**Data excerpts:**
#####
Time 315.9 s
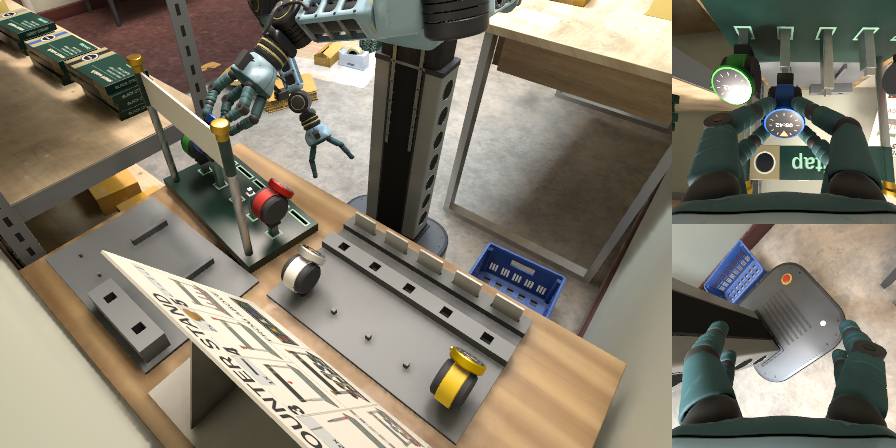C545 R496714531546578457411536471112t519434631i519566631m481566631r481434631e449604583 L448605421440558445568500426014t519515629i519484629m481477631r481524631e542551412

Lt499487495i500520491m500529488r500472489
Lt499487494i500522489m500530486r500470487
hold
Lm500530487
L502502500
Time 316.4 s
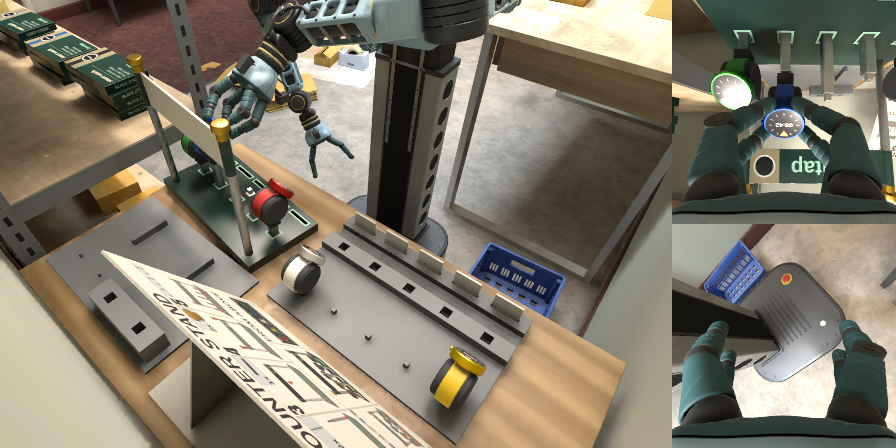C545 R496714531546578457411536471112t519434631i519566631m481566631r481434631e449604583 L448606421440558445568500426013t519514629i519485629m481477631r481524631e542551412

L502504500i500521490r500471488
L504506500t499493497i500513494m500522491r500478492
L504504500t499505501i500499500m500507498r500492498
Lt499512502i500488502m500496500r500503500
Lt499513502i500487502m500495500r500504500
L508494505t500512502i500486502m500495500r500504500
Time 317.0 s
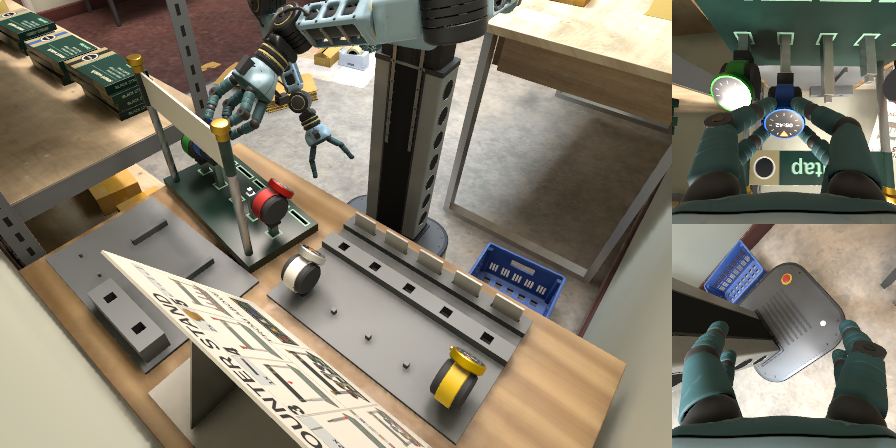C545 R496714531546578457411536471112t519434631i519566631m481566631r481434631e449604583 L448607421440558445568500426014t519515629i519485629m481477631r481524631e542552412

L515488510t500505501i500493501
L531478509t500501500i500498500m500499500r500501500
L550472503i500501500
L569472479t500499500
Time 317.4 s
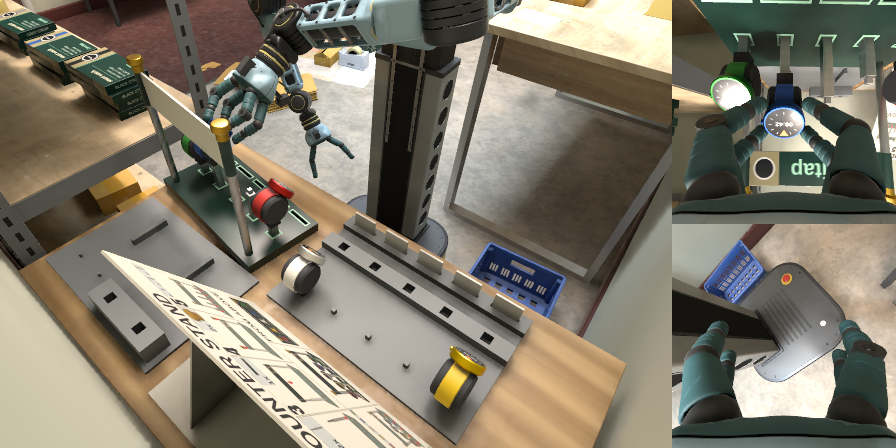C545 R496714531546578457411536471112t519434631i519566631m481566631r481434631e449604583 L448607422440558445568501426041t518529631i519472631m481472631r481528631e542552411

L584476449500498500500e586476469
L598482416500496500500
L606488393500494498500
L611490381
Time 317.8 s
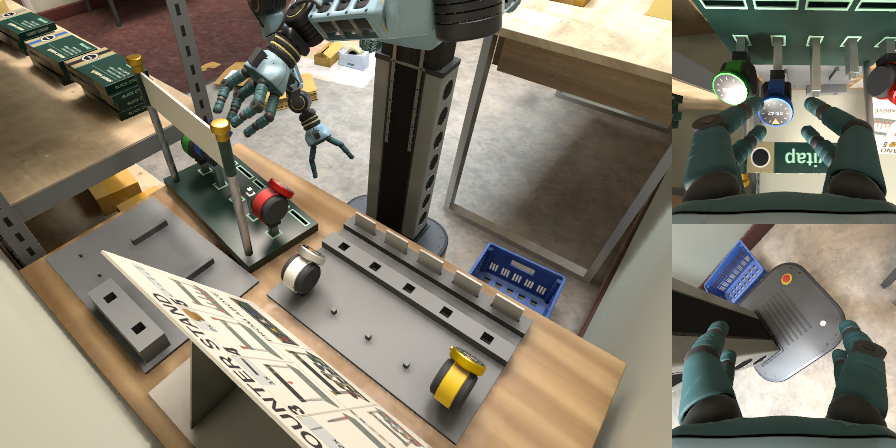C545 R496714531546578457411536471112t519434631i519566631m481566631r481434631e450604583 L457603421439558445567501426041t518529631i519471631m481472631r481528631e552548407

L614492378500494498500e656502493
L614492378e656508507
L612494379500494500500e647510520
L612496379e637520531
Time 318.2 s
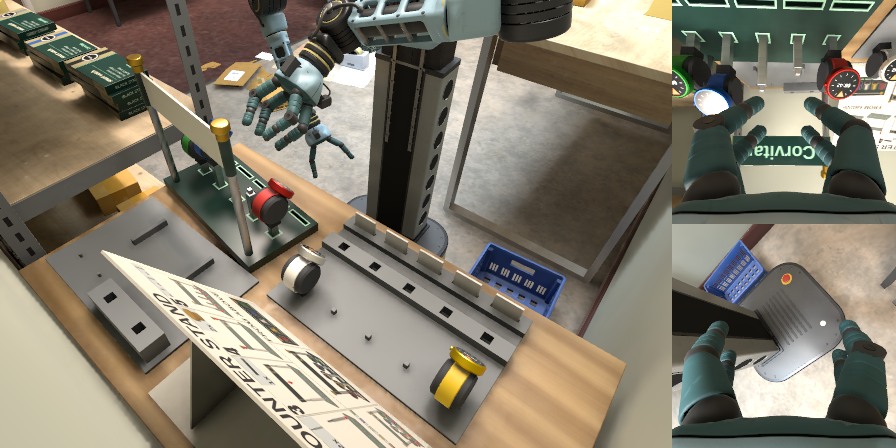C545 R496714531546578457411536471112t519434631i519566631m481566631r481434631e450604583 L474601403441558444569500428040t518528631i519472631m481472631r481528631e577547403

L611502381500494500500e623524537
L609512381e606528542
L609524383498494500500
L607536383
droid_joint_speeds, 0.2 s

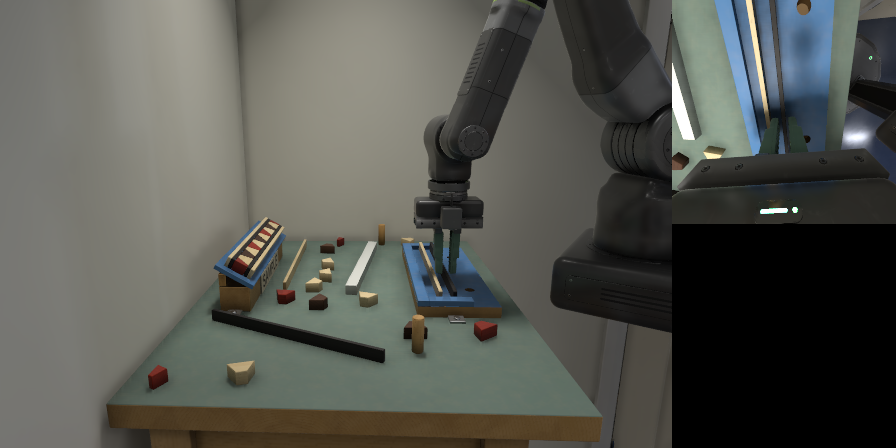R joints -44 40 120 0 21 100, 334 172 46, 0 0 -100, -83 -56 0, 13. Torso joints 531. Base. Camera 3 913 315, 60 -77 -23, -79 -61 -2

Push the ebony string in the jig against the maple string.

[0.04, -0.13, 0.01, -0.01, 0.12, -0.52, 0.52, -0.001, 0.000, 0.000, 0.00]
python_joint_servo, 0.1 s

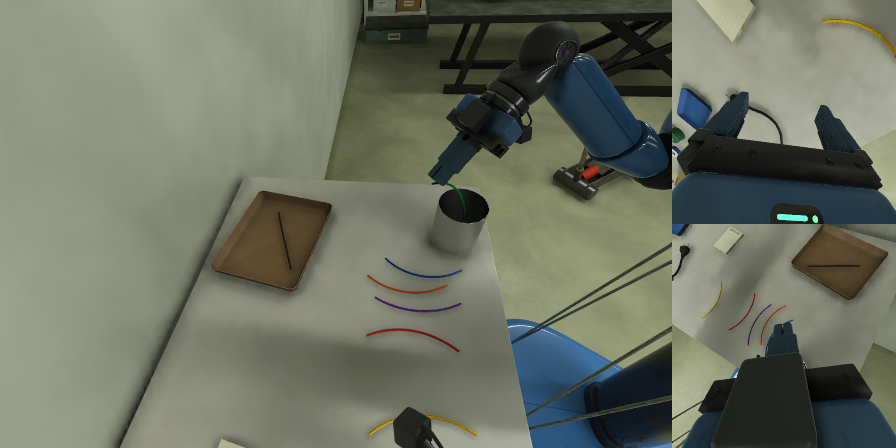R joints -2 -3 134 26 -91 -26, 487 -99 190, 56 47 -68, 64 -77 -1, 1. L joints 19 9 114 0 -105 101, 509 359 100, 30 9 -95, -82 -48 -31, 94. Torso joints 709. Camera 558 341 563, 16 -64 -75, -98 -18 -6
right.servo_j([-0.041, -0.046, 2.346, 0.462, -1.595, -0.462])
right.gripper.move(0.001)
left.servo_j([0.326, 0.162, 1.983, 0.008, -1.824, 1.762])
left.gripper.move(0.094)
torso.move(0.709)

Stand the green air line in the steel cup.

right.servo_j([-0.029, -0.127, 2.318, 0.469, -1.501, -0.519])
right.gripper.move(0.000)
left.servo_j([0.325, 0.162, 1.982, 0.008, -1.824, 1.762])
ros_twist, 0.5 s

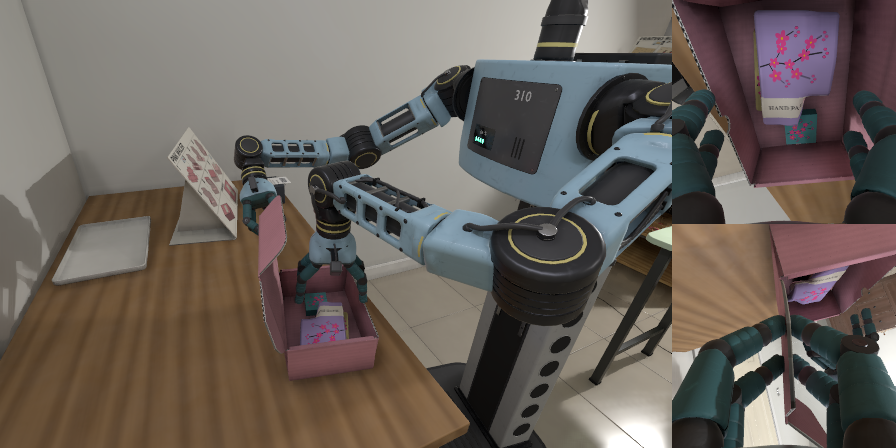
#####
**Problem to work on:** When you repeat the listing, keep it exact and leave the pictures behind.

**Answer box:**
Time 315.9 s
C545 R496714531546578457411536471112t519434631i519566631m481566631r481434631e449604583 L448605421440558445568500426014t519515629i519484629m481477631r481524631e542551412

Lt499487495i500520491m500529488r500472489
Lt499487494i500522489m500530486r500470487
hold
Lm500530487
L502502500
Time 316.4 s
C545 R496714531546578457411536471112t519434631i519566631m481566631r481434631e449604583 L448606421440558445568500426013t519514629i519485629m481477631r481524631e542551412

L502504500i500521490r500471488
L504506500t499493497i500513494m500522491r500478492
L504504500t499505501i500499500m500507498r500492498
Lt499512502i500488502m500496500r500503500
Lt499513502i500487502m500495500r500504500
L508494505t500512502i500486502m500495500r500504500
Time 317.0 s
C545 R496714531546578457411536471112t519434631i519566631m481566631r481434631e449604583 L448607421440558445568500426014t519515629i519485629m481477631r481524631e542552412

L515488510t500505501i500493501
L531478509t500501500i500498500m500499500r500501500
L550472503i500501500
L569472479t500499500
Time 317.4 s
C545 R496714531546578457411536471112t519434631i519566631m481566631r481434631e449604583 L448607422440558445568501426041t518529631i519472631m481472631r481528631e542552411

L584476449500498500500e586476469
L598482416500496500500
L606488393500494498500
L611490381
Time 317.8 s
C545 R496714531546578457411536471112t519434631i519566631m481566631r481434631e450604583 L457603421439558445567501426041t518529631i519471631m481472631r481528631e552548407

L614492378500494498500e656502493
L614492378e656508507
L612494379500494500500e647510520
L612496379e637520531
Time 318.2 s
C545 R496714531546578457411536471112t519434631i519566631m481566631r481434631e450604583 L474601403441558444569500428040t518528631i519472631m481472631r481528631e577547403

L611502381500494500500e623524537
L609512381e606528542
L609524383498494500500
L607536383
droid_joint_speeds, 0.2 s

R joints -44 40 120 0 21 100, 334 172 46, 0 0 -100, -83 -56 0, 13. Torso joints 531. Base. Camera 3 913 315, 60 -77 -23, -79 -61 -2

Push the ebony string in the jig against the maple string.

[0.04, -0.13, 0.01, -0.01, 0.12, -0.52, 0.52, -0.001, 0.000, 0.000, 0.00]
python_joint_servo, 0.1 s

R joints -2 -3 134 26 -91 -26, 487 -99 190, 56 47 -68, 64 -77 -1, 1. L joints 19 9 114 0 -105 101, 509 359 100, 30 9 -95, -82 -48 -31, 94. Torso joints 709. Camera 558 341 563, 16 -64 -75, -98 -18 -6
right.servo_j([-0.041, -0.046, 2.346, 0.462, -1.595, -0.462])
right.gripper.move(0.001)
left.servo_j([0.326, 0.162, 1.983, 0.008, -1.824, 1.762])
left.gripper.move(0.094)
torso.move(0.709)

Stand the green air line in the steel cup.

right.servo_j([-0.029, -0.127, 2.318, 0.469, -1.501, -0.519])
right.gripper.move(0.000)
left.servo_j([0.325, 0.162, 1.982, 0.008, -1.824, 1.762])
ros_twist, 0.5 s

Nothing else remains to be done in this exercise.